В перспективе было – или арест или расстрел или драка с двумя вооруженными людьми с очень слабыми шансами на победу. И патруль прошел мимо меня, не посмев поинтересоваться не только рюкзаком, но и документами.

ЕСЛИ БЫ

Если бы я почему бы то ни было остался в ББК, я провел бы эту спартакиаду так, как она проектировалась. Юманите распирало бы от энтузиазма, а от Горького по всему миру растекался бы его подзаборный елей. Я жил бы лучше, чем на воле; значительно лучше, чем живут квалифицированные специалисты в Москве и не делал бы ровно ни черта.

Все это очень красиво?

Все это просто и прямо отвратительно. Но это есть советская жизнь, такая, какая она есть.

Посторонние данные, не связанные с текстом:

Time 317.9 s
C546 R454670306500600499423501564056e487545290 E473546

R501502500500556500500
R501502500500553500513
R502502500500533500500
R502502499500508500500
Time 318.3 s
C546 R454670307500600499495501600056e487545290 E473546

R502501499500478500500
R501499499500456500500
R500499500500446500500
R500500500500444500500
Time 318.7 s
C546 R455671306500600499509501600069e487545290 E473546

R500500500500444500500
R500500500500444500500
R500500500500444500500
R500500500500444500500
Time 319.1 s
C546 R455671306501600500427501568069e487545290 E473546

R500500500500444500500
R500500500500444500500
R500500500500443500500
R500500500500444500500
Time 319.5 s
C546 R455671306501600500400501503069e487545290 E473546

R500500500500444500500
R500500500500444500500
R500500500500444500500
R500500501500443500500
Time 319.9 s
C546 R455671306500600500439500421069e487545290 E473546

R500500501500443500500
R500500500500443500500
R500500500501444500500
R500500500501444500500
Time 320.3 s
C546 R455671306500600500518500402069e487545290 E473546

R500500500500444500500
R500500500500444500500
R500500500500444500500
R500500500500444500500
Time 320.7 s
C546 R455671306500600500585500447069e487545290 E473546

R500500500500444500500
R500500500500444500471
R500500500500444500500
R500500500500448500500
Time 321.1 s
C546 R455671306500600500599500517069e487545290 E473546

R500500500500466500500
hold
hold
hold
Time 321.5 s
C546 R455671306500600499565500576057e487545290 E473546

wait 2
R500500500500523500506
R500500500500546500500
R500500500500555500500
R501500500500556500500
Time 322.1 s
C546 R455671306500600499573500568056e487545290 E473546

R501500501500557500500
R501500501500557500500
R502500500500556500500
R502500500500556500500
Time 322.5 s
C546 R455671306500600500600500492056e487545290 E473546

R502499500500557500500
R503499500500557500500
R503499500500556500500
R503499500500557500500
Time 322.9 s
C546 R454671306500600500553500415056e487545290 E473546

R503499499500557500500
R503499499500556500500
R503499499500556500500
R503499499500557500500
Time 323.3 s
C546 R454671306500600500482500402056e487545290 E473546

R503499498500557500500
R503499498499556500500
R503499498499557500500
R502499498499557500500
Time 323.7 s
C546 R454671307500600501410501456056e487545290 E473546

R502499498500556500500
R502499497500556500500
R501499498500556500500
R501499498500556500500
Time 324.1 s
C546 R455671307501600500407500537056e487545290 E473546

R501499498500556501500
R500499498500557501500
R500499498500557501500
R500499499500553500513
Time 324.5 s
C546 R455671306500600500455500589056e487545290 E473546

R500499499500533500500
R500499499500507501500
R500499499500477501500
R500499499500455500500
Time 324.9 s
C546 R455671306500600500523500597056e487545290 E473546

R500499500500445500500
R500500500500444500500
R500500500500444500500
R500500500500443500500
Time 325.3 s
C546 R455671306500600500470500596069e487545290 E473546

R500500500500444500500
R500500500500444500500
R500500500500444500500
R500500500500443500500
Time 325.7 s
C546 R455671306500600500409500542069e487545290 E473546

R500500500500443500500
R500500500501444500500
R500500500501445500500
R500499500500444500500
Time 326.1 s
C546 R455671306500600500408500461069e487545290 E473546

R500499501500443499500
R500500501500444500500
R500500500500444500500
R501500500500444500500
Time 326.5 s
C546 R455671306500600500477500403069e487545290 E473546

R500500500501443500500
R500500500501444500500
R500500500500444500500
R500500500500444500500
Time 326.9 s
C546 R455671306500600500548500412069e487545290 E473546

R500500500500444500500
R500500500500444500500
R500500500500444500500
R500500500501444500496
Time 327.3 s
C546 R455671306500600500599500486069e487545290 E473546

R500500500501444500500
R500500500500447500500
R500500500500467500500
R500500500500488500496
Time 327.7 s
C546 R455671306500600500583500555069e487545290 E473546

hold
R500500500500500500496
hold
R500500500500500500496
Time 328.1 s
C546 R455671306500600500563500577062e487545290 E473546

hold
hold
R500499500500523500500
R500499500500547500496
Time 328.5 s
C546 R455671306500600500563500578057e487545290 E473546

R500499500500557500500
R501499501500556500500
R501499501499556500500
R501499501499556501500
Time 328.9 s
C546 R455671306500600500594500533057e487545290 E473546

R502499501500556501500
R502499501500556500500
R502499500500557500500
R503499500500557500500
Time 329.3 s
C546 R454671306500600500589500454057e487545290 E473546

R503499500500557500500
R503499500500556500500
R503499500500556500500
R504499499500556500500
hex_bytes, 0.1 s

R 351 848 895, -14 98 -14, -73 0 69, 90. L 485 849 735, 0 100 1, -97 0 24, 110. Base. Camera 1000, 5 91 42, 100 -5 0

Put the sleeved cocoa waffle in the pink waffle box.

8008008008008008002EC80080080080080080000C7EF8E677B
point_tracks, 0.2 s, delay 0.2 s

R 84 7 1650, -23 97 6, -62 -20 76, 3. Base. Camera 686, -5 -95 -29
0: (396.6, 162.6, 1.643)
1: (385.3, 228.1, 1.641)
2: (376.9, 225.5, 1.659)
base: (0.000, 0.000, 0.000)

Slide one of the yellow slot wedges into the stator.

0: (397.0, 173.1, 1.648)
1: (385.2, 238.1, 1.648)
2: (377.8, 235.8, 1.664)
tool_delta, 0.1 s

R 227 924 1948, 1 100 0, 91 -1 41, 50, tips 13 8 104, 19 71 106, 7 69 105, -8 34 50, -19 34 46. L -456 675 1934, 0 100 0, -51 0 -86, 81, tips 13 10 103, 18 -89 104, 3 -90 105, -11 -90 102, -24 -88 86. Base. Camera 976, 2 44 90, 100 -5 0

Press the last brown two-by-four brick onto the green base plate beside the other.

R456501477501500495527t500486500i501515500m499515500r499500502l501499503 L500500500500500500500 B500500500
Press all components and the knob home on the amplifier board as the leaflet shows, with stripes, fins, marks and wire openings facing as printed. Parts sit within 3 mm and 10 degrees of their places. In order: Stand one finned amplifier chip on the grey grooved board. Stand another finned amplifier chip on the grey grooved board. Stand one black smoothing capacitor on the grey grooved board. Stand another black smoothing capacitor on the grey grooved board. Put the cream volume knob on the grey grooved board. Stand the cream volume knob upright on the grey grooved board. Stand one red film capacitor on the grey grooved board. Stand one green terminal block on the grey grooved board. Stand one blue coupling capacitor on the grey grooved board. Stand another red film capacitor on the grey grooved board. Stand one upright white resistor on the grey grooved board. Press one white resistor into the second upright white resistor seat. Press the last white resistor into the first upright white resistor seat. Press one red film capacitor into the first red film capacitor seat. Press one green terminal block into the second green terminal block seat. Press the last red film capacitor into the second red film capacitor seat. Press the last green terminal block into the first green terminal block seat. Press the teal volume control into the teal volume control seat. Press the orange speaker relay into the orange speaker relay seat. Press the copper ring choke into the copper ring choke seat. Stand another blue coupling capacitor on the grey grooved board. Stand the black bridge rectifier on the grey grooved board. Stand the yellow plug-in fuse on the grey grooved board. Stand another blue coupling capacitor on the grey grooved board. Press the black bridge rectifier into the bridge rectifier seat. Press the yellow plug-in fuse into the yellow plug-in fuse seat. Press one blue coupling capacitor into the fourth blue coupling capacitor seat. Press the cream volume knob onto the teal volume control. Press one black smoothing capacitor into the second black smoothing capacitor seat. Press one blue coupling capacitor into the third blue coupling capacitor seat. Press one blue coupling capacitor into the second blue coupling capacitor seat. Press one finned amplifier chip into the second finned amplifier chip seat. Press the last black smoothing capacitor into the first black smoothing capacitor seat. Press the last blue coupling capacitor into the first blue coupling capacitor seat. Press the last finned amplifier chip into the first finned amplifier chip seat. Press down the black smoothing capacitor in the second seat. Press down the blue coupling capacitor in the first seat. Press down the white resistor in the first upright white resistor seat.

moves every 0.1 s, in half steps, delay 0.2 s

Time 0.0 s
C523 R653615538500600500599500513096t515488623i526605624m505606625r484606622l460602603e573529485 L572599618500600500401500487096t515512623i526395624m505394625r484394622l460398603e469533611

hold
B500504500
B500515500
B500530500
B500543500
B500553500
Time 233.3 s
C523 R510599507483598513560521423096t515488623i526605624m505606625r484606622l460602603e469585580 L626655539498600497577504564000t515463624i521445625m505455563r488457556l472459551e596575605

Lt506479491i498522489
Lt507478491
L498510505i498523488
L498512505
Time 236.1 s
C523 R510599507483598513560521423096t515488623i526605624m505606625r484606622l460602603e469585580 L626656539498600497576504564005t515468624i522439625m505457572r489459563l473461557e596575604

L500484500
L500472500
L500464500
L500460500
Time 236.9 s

Миллионы людей в России дохнут с голоду и от других причин, но нельзя себе представить дело так, что перед тем, как подохнуть, они не пытаются протестовать, сопротивляться и изворачиваться. Процессами этого изворачивания наполнены все советские будни, ибо протесты и открытое сопротивление безнадежны.

Не нужно схематизировать этих будней. Нельзя представлять себе дело так, что с одной стороны существуют беспощадные палачи, а с другой – безответные агнцы. Палачи – тоже рабы. Успенский – раб перед Ягодой, а Ягода перед Сталиным. Психологией рабства, изворачивания, воровства и халтуры пропитаны эти будни. Нет бога, кроме мировой революции, и Сталин пророк ее. Нет права, а есть революционная целесообразность, и Сталин – единственный толкователь ее. Не человеческие личности, а есть безразличные единицы «массы», приносимой в жертву мировому пожару.